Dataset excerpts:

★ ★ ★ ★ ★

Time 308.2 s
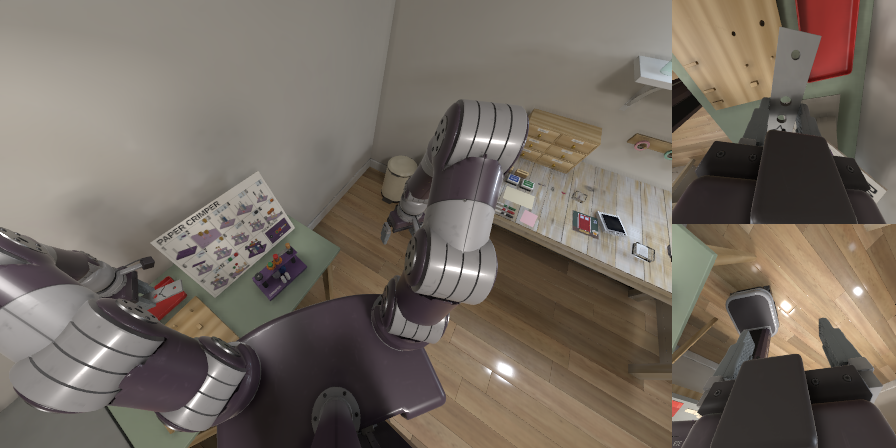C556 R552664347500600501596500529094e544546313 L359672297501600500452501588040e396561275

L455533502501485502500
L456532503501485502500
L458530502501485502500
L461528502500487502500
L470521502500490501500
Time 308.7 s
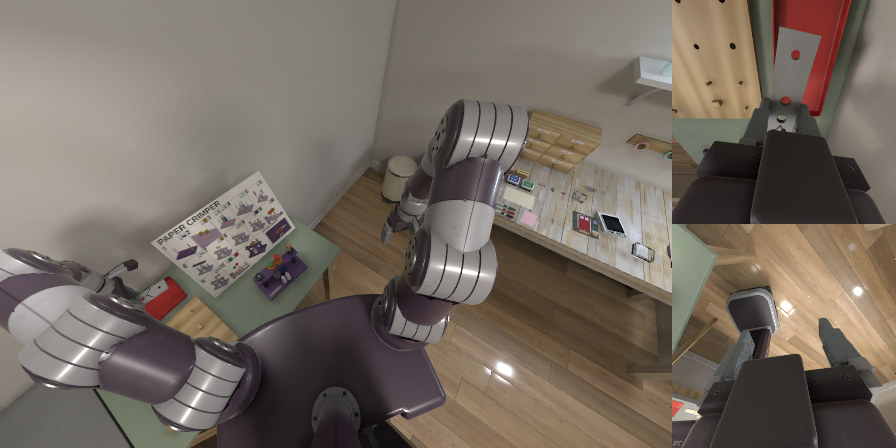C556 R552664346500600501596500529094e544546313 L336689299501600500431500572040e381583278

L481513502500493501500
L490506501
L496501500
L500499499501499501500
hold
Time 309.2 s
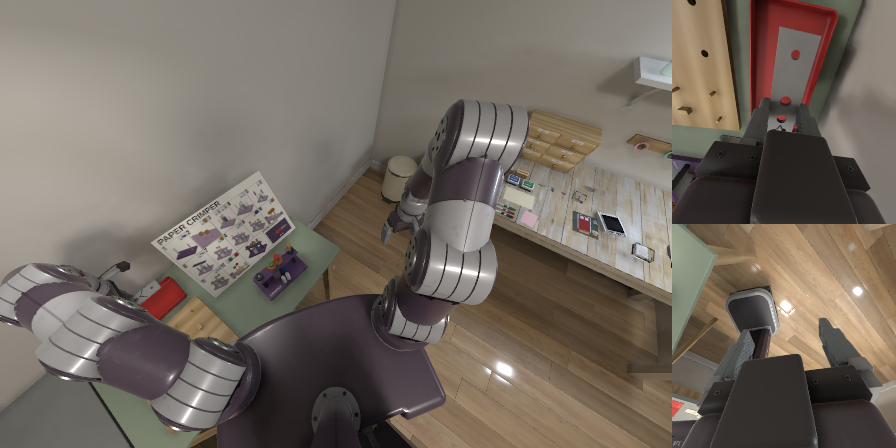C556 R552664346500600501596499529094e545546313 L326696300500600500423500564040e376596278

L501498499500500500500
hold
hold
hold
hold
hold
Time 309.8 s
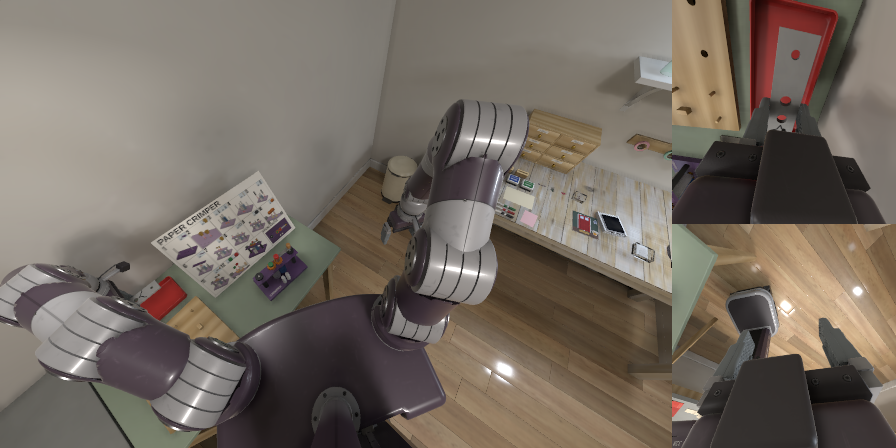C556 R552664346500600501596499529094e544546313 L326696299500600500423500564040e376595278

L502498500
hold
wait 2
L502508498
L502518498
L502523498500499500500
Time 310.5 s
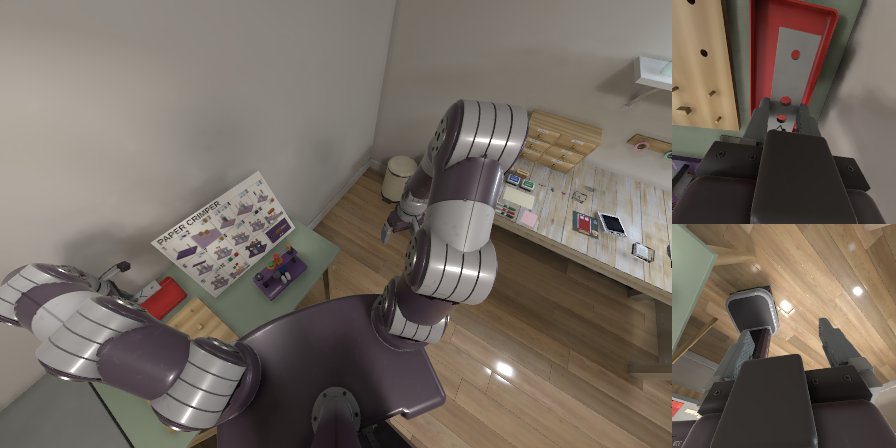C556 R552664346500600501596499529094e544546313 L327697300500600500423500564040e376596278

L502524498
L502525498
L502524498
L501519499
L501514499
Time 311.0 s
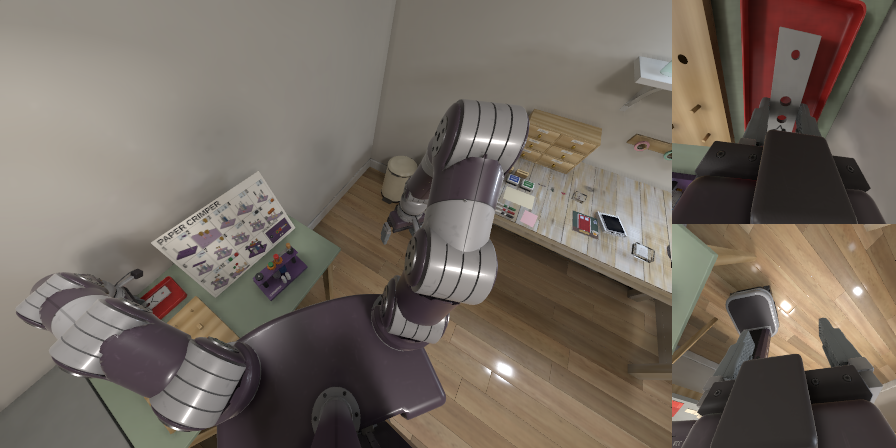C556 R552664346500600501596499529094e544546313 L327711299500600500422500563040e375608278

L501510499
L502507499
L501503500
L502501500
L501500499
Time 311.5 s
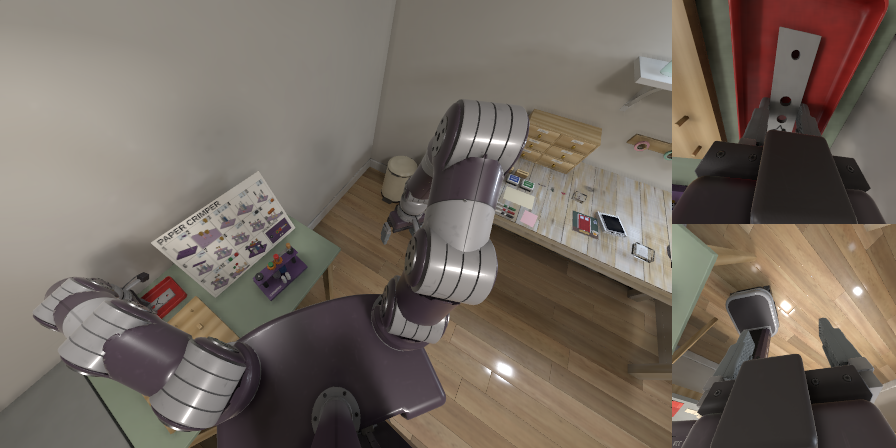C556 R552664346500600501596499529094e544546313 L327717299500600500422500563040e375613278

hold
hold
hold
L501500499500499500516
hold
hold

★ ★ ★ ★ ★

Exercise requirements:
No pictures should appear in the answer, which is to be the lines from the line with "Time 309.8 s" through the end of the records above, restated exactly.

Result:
Time 309.8 s
C556 R552664346500600501596499529094e544546313 L326696299500600500423500564040e376595278

L502498500
hold
wait 2
L502508498
L502518498
L502523498500499500500
Time 310.5 s
C556 R552664346500600501596499529094e544546313 L327697300500600500423500564040e376596278

L502524498
L502525498
L502524498
L501519499
L501514499
Time 311.0 s
C556 R552664346500600501596499529094e544546313 L327711299500600500422500563040e375608278

L501510499
L502507499
L501503500
L502501500
L501500499
Time 311.5 s
C556 R552664346500600501596499529094e544546313 L327717299500600500422500563040e375613278

hold
hold
hold
L501500499500499500516
hold
hold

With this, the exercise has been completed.